The Toshiba is running Doctor Who right now. 6GB of flash drive make her entertainingly close to useful. It's  a bit nostalgic -- my first computer, the first one that was actually mine-mine, had a 6GB hard drive in it. Quite spacious for Windows 98. I overran it quickly, of course, because I was in college, and I like music. I don't think I made it out of the warranty period before I took the lil' guy completely apart to clean him out and install a CD burner.

I also had a ZIP drive for a bit. Don't judge, it was cute and purple, I was doing digital art at the time, and CD-RW wasn't very reliable. (Still isn't very reliable, in fact, but we have thumbdrives and cloud storage now, so we care less.) I also bought and installed a DVD-ROM drive so cheap that one of the ways the manufacturers cut their costs down to the bone was evidently to skip the region firmware. Annoying as hell when I replaced it with a DVD±RW burner and had to suddenly figure out how to crack the thing, because God knows I can't not watch random foreign TV, and streaming things hadn't really got viable yet.

I feel a bit stupid, having two running laptops lying around at the same time as I'm scrambling to pay rent.
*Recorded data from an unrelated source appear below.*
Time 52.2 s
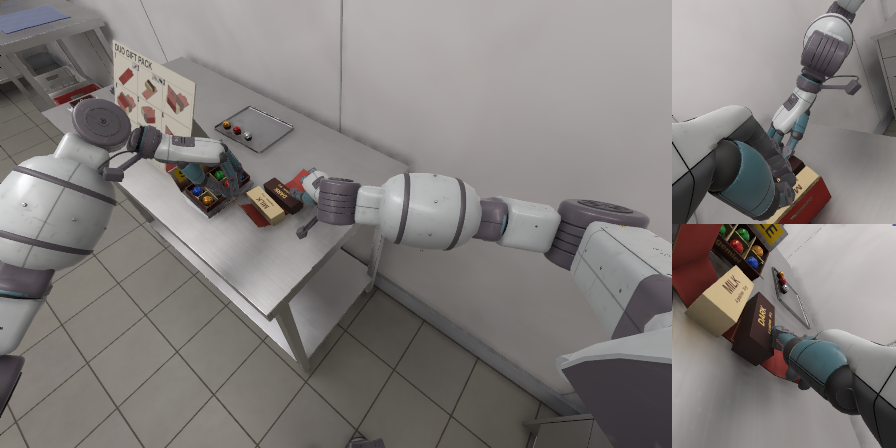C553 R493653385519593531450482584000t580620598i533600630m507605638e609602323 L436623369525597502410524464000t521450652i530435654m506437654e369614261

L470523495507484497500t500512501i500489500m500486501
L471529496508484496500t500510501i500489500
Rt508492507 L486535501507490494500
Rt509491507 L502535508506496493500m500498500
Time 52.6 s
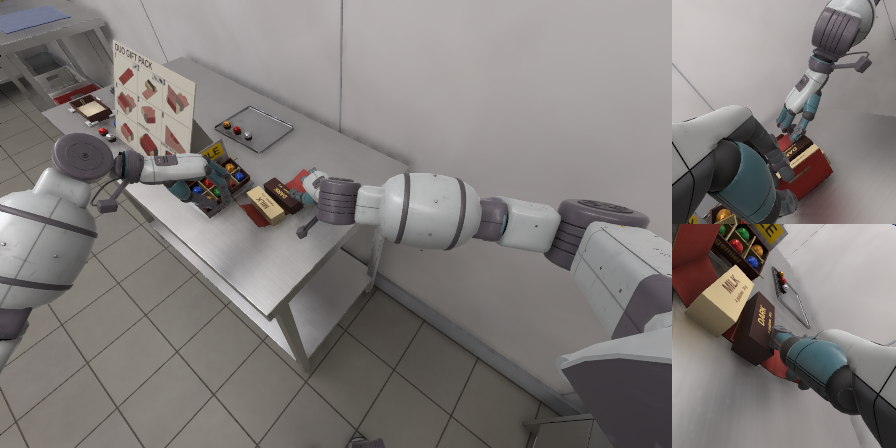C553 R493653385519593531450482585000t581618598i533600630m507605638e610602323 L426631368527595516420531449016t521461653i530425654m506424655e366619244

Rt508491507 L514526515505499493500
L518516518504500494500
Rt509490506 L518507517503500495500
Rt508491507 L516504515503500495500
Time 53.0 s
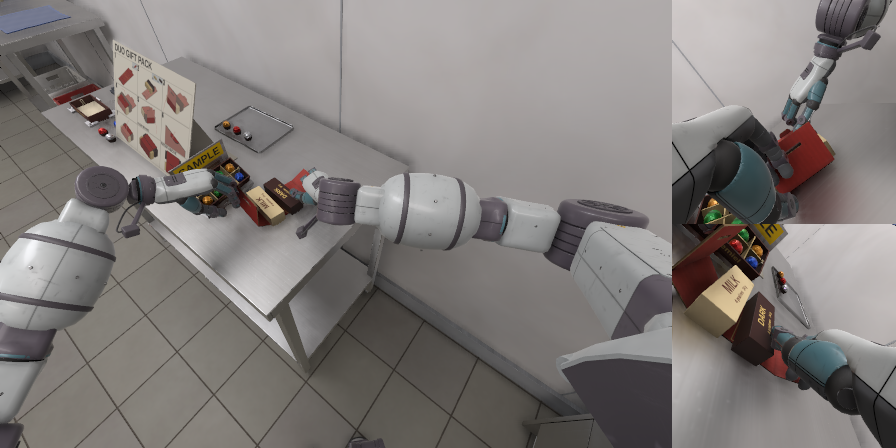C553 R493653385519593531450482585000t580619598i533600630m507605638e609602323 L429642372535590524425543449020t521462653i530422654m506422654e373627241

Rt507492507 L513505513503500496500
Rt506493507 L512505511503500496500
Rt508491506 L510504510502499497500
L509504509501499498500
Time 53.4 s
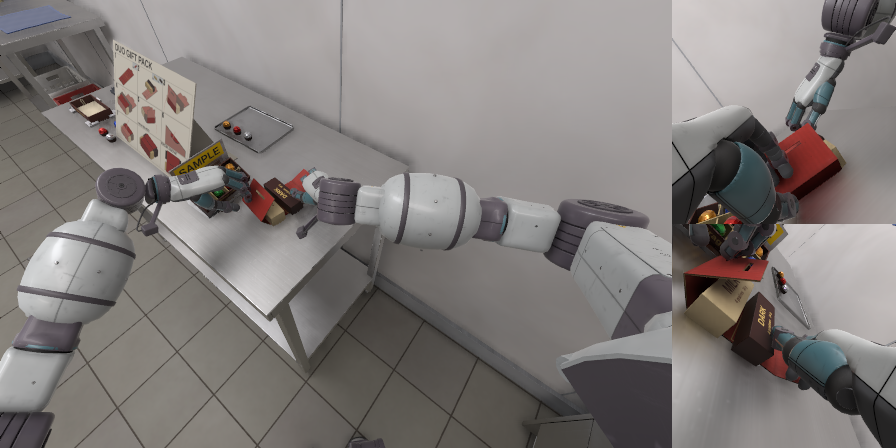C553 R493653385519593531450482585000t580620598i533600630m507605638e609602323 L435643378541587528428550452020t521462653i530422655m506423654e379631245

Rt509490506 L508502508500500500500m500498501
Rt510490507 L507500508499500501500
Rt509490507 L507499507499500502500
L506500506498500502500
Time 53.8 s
But  I need the completely working one for, er, work, and the other one isn't worth anything, and frankly wouldn't be even if she were entirely fixed. There really isn't a market for 5-year-old laptops, particularly ones that lack a Windows installation.

All of my everyday electronics are like that. I admit to doing it partially on purpose, because these are the things I'd go insane without, and no one can argue that I should pawn them if they're not worth anything to the pawnbroker. Mostly, though, it's because I couldn't afford to buy the expensive version that might retain value even if I wanted to. I don't need an Alienware gaming rig for what I do, I don't need a 240GB MP3 player that does everything but tongue-bathe my pet for me, and as it happened the kind of Kindle I really wanted was the older cheaper version that lacked a touchscreen. My DS is a Lite, which predates the DSi and really predates the 3DS, and looks like it's lived through every minute of the extensive use it's gotten. Even my earbuds are worthless -- Sony makes a couple of cheap kinds that I prefer, because they fit in my ears, deliver decent bass, and have open drivers so I can hear traffic as I walk around.

Plus, strangely enough, I find that many kinds of inexpensive portable electronics are oddly resilient. I try not to actually buy "Sorny" counterfeit junk, but if you can find the rock-bottom name brand stuff, it's very basic but capable of absorbing a great deal of punishment. I had a stone-stupid Memorex portable CD player once that lasted eight years, and I finally had to get rid of it by giving it away. Sandisk makes virtually unbreakable portable storage cards and drives -- their MP3 players aren't quite indestructible, but I have to put a lot of time and effort into destructing a device that costs around $30 on Amazon, which amounts to the same thing. The Toshiba laptop that's survived long enough to be worthless cost a whopping $450 new.


  1. People who complain about poor folk having possessions have usually never been poor and certainly have never been poor and tried to sell things to make ends meet. Used electronics aren't worth all that much, and even if you have jewelry to sell(either inherited or from better times) you aren't likely to get all that much either. It's also just a one time cash infusion, and it doesn't fix the structural problem of not enough income coming in. Occasionally it is useful to sell something to meet an emergency expense, but, once it's gone it's gone. Pawning or using loans can be long term expensive, and are generally to be avoided; it's hard to dig out of a debt hole once you are in.